We demonstrated that the proposed FiberMap feature descriptor improved tract segmentation performance compared to several other descriptors from the literature. The 1D-RAS descriptor was not successful, while the 2D-RAS descriptor improved classification performance. This was most likely because the CNN filters could access the 3 RAS coordinates of a point and those of its neighbors together when using the 2D-RAS descriptor. The CurTor descriptor obtained very low classification accuracy, and combining it with the 2D-RAS descriptor did not achieve improvement compared to using 2D-RAS only. This could be because fibers from different tracts could have highly similar curvature and torsion values (e.g. different corpus callosum tracts), causing the fiber feature descriptors to be less discriminative, which is in line with the finding in [18]. Using the proposed FiberMap descriptor, an accuracy of over 90% was obtained, which was the highest across all compared descriptors.

We performed a visual inspection of the misclassified fibers for each tract in our method and found that most of them were at the boundary between the annotated anatomical fibers in the atlas and the false positive fibers. Such fibers are difficult, even impossible, to be definitively delineated in tractography because of a lack of ground truth. Therefore, we believe that the obtained 90.99% accuracy represents a good whole brain tractography segmentation performance. An additional preprocessing step could be applied during fiber tracking to improve tractography, e.g., filtering out false positive streamlines as applied in [18], and then applying this data as input to our tract segmentation model. However, such preprocessing would need additional anatomical information, e.g., from a T1-weighted image, as well as inter-modality image registration.

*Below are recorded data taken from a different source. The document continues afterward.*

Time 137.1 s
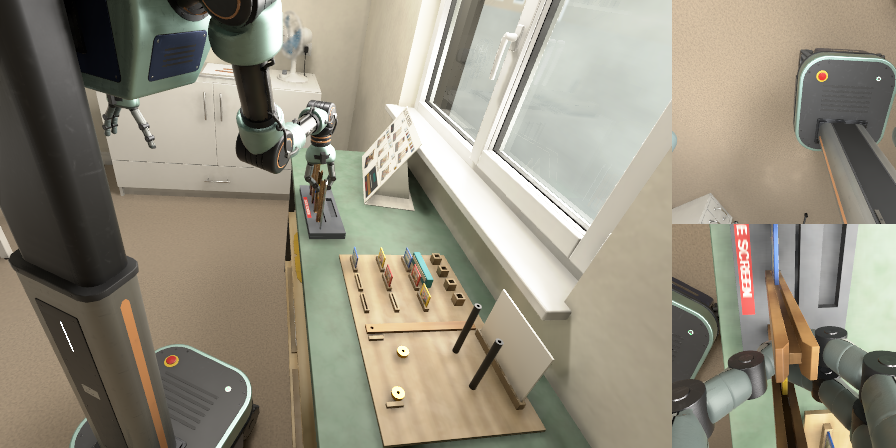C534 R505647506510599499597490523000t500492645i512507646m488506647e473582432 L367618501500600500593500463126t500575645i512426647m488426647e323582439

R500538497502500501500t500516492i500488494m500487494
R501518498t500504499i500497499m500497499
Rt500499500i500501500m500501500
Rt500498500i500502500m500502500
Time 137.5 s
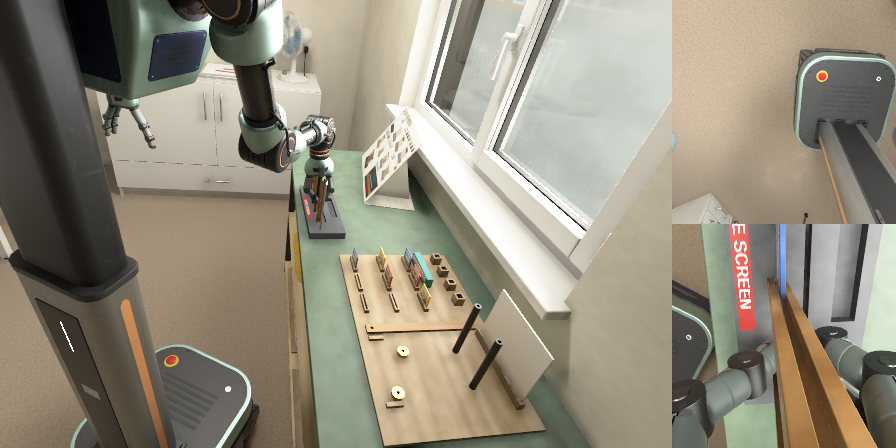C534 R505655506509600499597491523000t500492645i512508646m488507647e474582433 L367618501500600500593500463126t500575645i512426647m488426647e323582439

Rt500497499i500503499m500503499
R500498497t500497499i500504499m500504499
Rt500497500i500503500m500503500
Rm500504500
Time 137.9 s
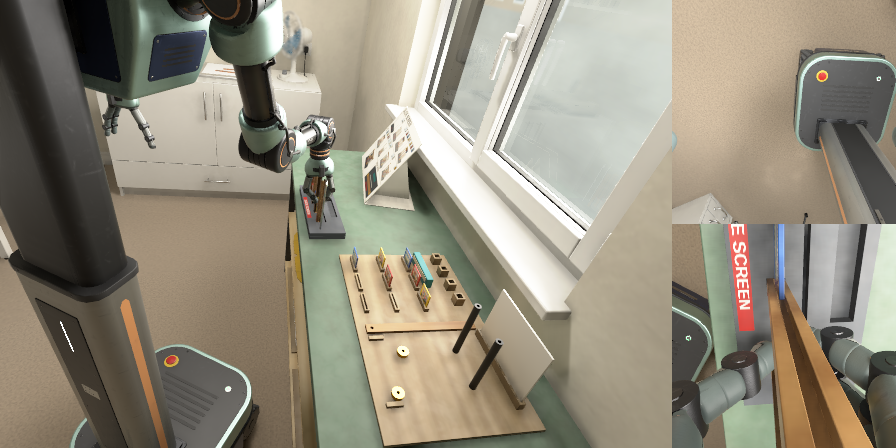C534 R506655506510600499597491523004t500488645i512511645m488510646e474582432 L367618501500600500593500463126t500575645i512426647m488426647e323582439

In this work, we demonstrated the first fiber-based deep learning method that allowed consistent tract segmentation across multiple dMRI acquisitions and across different populations including patients with space occupying brain tumors. (See supplementary Figs. S2 and S3 for additional results of all 54 tracts of one example HCP subject and the left AF tracts of all 39 brain tumor patients.) In related work, only one voxel-based deep learning method (i.e. TractSeg) was demonstrated to able to generalize to datasets acquired with different scanners and with multiple pathologies [16, 17]. Our results agreed with this finding in the HCP and CNP datasets. (Additional results to show that the proposed method has a good spatial coverage relative to TractSeg are provided in Supplementary Table S2.) Nevertheless, improved performance was obtained on the BTP dataset using our fiber-based deep learning approach by successfully detecting fiber tracts that were affected by tumors and edema. One possible reason could be that our fiber-based method worked directly on tractography data obtained using a two-tensor fiber tracking method that has been demonstrated to be sensitive in tracking through peritumoral edema [19].

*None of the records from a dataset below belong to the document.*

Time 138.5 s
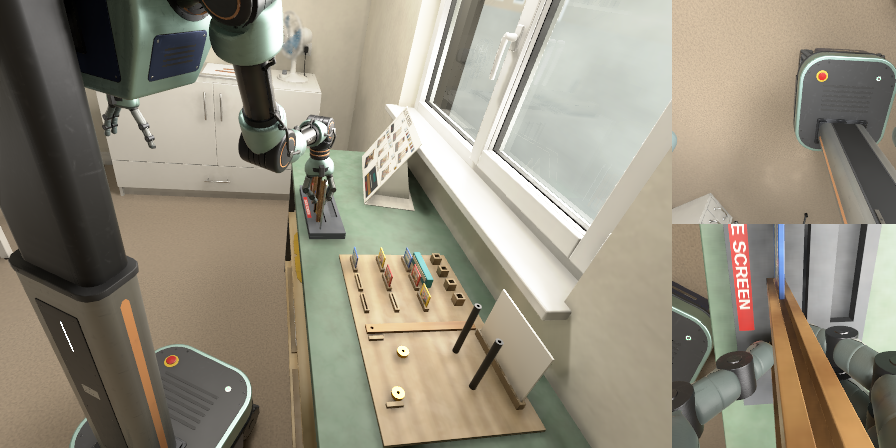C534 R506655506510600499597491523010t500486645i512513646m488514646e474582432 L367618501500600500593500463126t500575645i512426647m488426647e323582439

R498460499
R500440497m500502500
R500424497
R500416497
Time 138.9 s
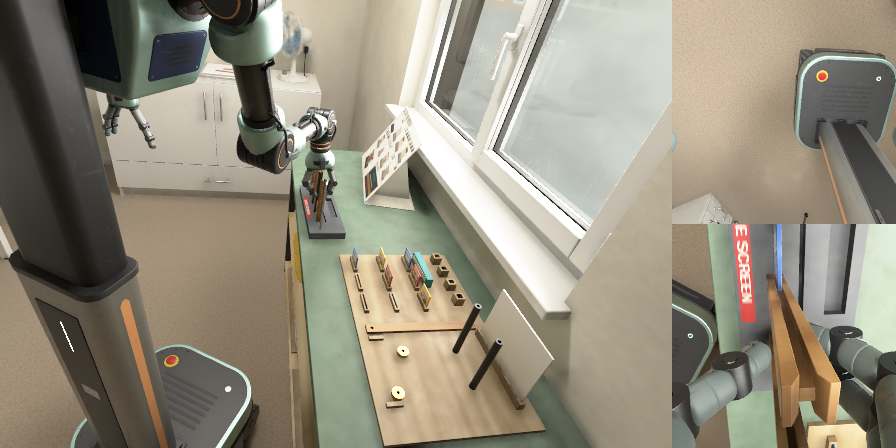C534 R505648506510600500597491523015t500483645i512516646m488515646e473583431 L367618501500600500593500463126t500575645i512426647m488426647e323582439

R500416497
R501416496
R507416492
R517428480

Table 2. Percentage of tracts that were successfully detected in each method.

The proposed method provides a fast and efficient tool for large-scale dMRI analysis. While achieving similar results to the WMA method in terms of the segmentation consistency, the proposed method performed much faster by leveraging GPU computation. For segmentation of whole brain tractography data that contained a million fibers, the WMA method (including tractography registration, fiber clustering, and tract identification) took about 1.5 h using 4 CPU cores, while the proposed method (including volume registration, FiberMap extraction, and CNN classification) required a shorter time of 41 min on the same 4-core CPU, or 8 min using the 4-core CPU plus 1 GPU.

5 Conclusion

We present a deep learning tractography segmentation method that allows fast and consistent tract segmentation across dMRI acquisitions and different populations. Future work could include an investigation of more advanced network architectures. In addition, a more comprehensive training dataset could be created, e.g., further subdividing “other fibers” into anatomically meaningful tracts (e.g. fornix, anterior commissure, and superficial fiber tracts).